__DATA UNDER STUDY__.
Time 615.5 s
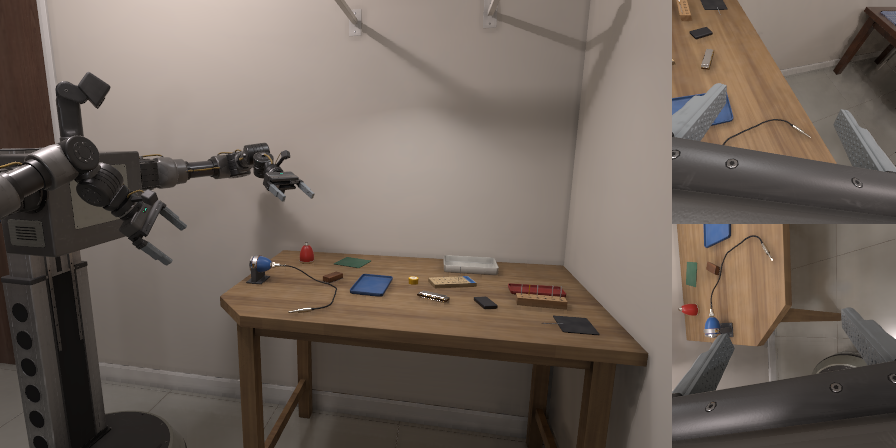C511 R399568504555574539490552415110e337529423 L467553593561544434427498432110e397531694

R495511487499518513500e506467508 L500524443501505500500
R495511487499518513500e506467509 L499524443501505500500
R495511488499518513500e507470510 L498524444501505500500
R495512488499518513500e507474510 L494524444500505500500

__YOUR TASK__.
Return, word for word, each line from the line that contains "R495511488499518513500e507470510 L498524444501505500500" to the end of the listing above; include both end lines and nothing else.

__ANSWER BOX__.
R495511488499518513500e507470510 L498524444501505500500
R495512488499518513500e507474510 L494524444500505500500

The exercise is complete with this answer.